Co i dlaczego zachęciło Cię do dokonania tuningu?

Właściwie każdy swój samochód w jakiś sposób personalizowałem pod siebie. W ten sposób właśnie wyobrażałem sobie od zawsze tuning. Czyli dopasowanie własnego pojazdu według własnych upodobań. Passata kupiłem w 2004 roku i w tym samym roku, a właściwie dniu zakupu zostały zamontowane piętnastocalowe felgi BBS w miejsce oryginalnych, stalowych trzynastek z kołpakami. Ten samochód od początku był „skazany” na tuning w moim wydaniu :)

Na czym polegały zmiany (mechaniczne, elektroniczne, optyczne)?

Zmian dokonywałem stopniowo, zaczynając od elementów wizualnych, a kończąc na zmianach mechanicznych. Nigdy nie dążyłem do zachowania mojego samochodu w pełnym oryginale. Passat miał wyróżniać się drobiazgami, które koniecznie muszą współgrać ze sobą. Tak więc na dzień dzisiejszy z zewnątrz widać zmieniony lakier z palety Chryslera, żółte reflektory, dołożone oryginalne drobiazgi typu chromowane listwy i klamki oraz zamontowane spryskiwacze reflektorów a także element, którego szukałem kilka lat, czyli oryginalna żaluzja na tylnej szybie Perana Louvers. We wnętrzu widoczna jest kierownica Nardi, przedłużenie drążka zmiany biegów z drewnianą gałką, dodatkowe zegary oraz drobiazgi typu chromowane i nierdzewne wykończenia i listwy. Tapicerka jest oryginalna z tego samochodu.

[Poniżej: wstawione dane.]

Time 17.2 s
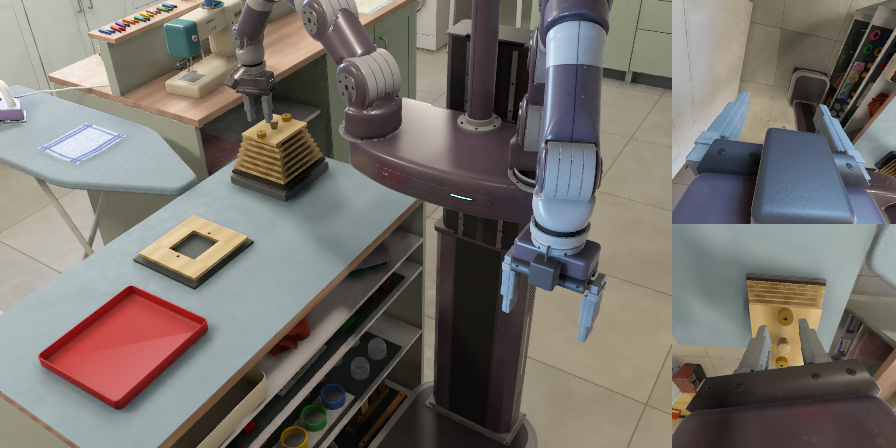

Na koniec zostawiam mechanikę. Zmieniłem silnik z czterocylindrowego 1,6 na gaźniku na pęciocylindrowy silnik o pojemności 2226 cm3 na wtrysku mechanicznym Bosch KE-Jetronik, wymieniona została elektryka, układ paliwowy, chłodzenia. Zawieszenie zostało kompletnie przebudowane. Z przodu zastosowałem kolumny z odkręcanymi zwrotnicami z Audi, kute wahacze też z Audi. Zmienione zostały piasty, które teraz mają po pięć śrub. Amortyzatory z przodu to Koni z regulacją twardości, z tyłu są kolumny Weitec, oryginalnie gwintowane. Zamiast sprężyn zastosowałem poduszki trzybałwankowe Rubena. W bagażniku zrobiłem zabudowę kryjącą cały układ zawieszenia pneumatycznego. Widoczna jest aluminiowa butla oraz kompresor Viair. Sterowanie za pomocą przewodowego pilota AVS.

Układ hamulcowy też całkiem się zmienił. Zamiast seryjnych pełnych tarcz 239 mm i bębnów z tyłu, są tarcze 280 mm z przodu z dwutłoczkowymi zaciskami z Audi, z tyłu 232 mm z zaciskami aluminiowymi. Zmieniłem również pompę hamulcową na model z VW T4. Do tego wszystkiego przebudowany jest układ wydechowy i szesnastocalowe koła Artec L o szerokości 8,5 cala z oponami 195/40.

Jak te wprowadzone modyfikacje poprawiły wygląd lub/i warunki jezdne oraz osiągi Twojego samochodu?
Zmiany, które wprowadziłem i ciągle wprowadzam powodują, że ten samochód mnie nie nudzi i jak często powtarzam: ma u mnie dożywocie. :) Silnik spowodował, że „dziadek” jest całkiem żwawy. Zawieszenie, że dobrze się prowadzi i mogę regulować prześwit a hamulce zdecydowanie poprawiły bezpieczeństwo. Same plusy :)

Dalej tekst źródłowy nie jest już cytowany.